**The dude in question's a real person. Ain't he a pretty daisy, and he was also under attack in a previous post, so I guess that's two strikes for the dumbass.
Allow me to express my deepest sympathy over your acute inability to appreciate English. Your misguided attempts to take me down really inspires much hope, as nobody's ever done that before. To tell you the truth, it's just futile, just crack futile. However, don't stop yet since I'm not asking you to cease with the name-callings. In fact, I'm personally endorsing it. Maybe you'll get creative along the way, and I'll give you a tap on the back.
You know I'm all for mental growth and all that good jazz. Most especially in your case, only it's intesive care.

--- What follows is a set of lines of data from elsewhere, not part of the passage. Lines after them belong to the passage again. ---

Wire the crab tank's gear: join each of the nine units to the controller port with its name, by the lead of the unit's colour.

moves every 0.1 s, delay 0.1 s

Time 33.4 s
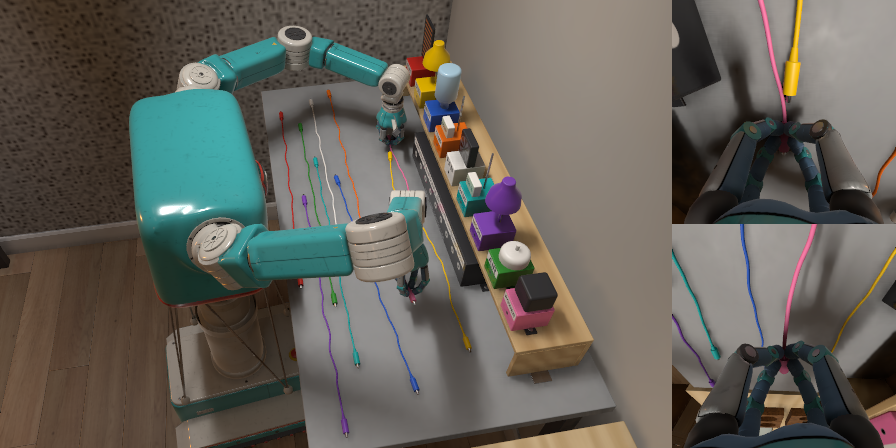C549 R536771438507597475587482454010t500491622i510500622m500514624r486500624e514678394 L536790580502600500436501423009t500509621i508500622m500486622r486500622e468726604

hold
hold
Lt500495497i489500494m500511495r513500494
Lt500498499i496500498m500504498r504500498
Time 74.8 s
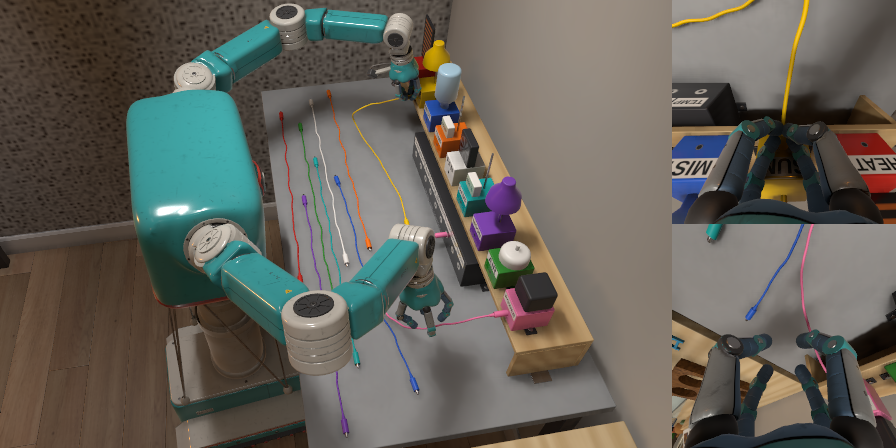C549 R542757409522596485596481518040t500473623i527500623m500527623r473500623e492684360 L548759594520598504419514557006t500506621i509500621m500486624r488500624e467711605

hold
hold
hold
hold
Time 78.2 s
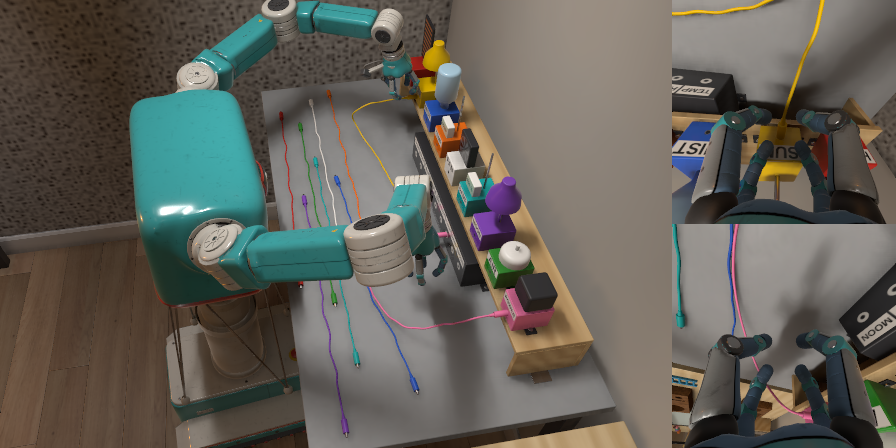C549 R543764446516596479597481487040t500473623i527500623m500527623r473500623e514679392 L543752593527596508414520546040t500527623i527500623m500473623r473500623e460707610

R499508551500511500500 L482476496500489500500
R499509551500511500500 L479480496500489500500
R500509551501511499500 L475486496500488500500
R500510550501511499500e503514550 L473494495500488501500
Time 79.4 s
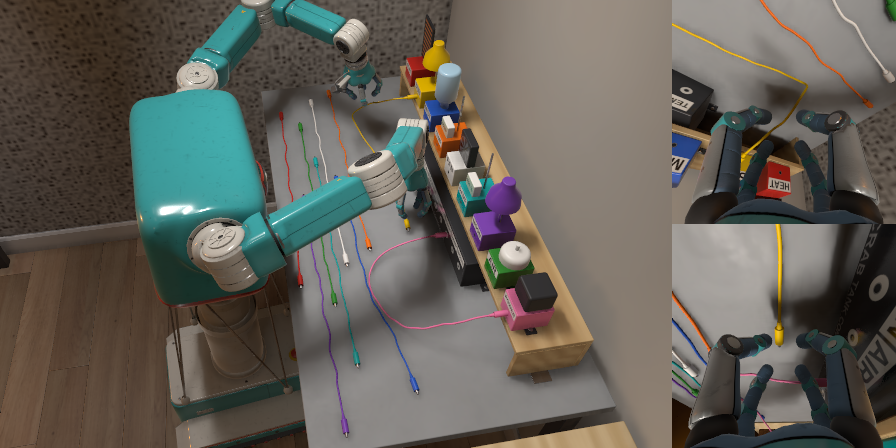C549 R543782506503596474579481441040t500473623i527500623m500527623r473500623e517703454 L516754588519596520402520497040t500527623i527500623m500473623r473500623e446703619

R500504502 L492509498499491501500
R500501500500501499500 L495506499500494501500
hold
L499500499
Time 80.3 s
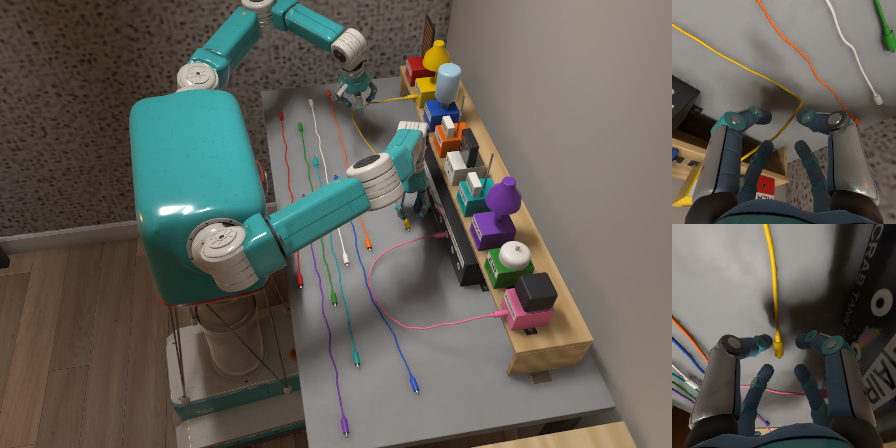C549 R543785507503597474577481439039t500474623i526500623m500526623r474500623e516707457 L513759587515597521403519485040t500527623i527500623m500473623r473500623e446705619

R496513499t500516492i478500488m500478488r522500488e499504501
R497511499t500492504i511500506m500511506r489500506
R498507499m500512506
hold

Yes, you were the same halfwit who denounced Filipinos speaking with a twang, with a slang, with an Americanized tongue. Goes without saying that I remember you well, on account of I know that I am the only one Filipino you heard speaking with a slang. Well, tough luck, I ain't leaving, and it just gets better now that you're attacking my writings with the same stoo-peed fervor.

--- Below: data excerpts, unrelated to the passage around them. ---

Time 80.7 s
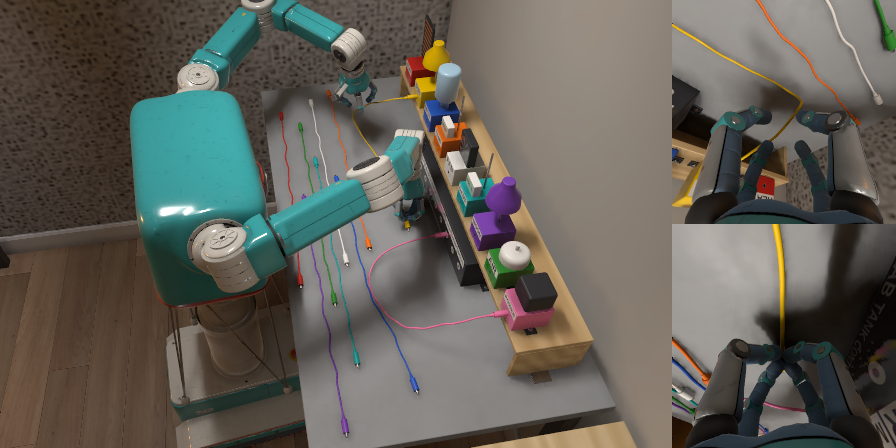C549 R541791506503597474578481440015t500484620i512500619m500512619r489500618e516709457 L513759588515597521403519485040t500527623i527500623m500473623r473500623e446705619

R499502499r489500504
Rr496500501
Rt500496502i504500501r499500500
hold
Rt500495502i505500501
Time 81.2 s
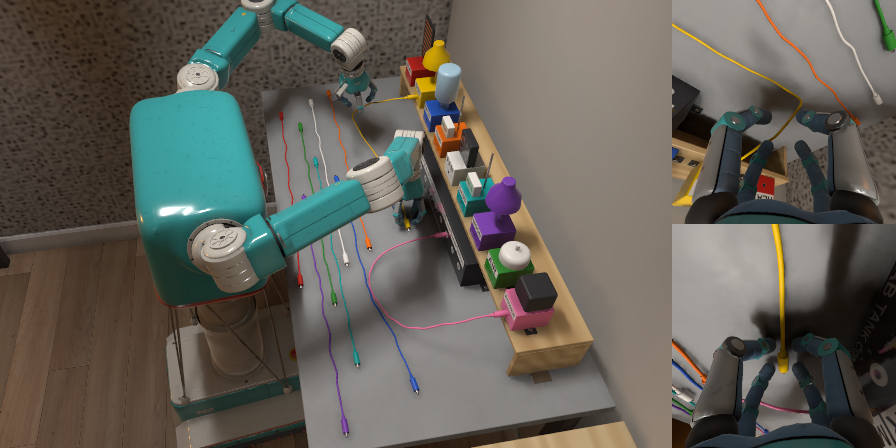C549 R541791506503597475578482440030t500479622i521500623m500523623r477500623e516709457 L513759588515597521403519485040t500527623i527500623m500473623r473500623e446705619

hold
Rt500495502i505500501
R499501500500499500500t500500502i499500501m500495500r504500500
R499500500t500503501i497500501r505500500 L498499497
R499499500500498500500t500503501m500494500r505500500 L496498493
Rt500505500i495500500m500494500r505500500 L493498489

No, I didn't spell that incorrectly. I did that on purpose. And if you happened to not notice that, my dear imbecile friend, then you really are surprising me beyond measure.
You hate me probably because you'll never get even half as smart as me. You might now know a lot of things, your being a moron basically, but consider yourself fortunate. You are enjoying such blissful stupidity. Though I ain't wishing the same luxuries you probably are enjoying right now, try not to poke us with your dumbstick.

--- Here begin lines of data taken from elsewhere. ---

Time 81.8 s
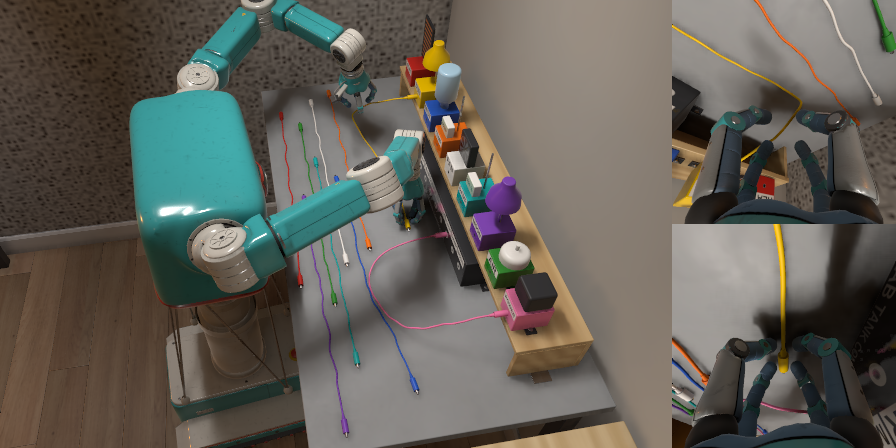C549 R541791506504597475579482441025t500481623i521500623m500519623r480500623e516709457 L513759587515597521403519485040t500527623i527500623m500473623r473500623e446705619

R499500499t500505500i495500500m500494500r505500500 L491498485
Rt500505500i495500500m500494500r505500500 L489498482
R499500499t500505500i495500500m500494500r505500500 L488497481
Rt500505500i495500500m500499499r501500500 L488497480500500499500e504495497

I really have no idea what caused your ass to lose its alignment. But it would bless my poor soul if you'd manage, out of the kindness of your heart, to have someone kick the stupid off of you.
And by the way, if in any case you were selling me something, trust me on this one: I'll buy anything from you except the story that you're not gay.
P.S. Yes, our village is glad to have you as our idiot.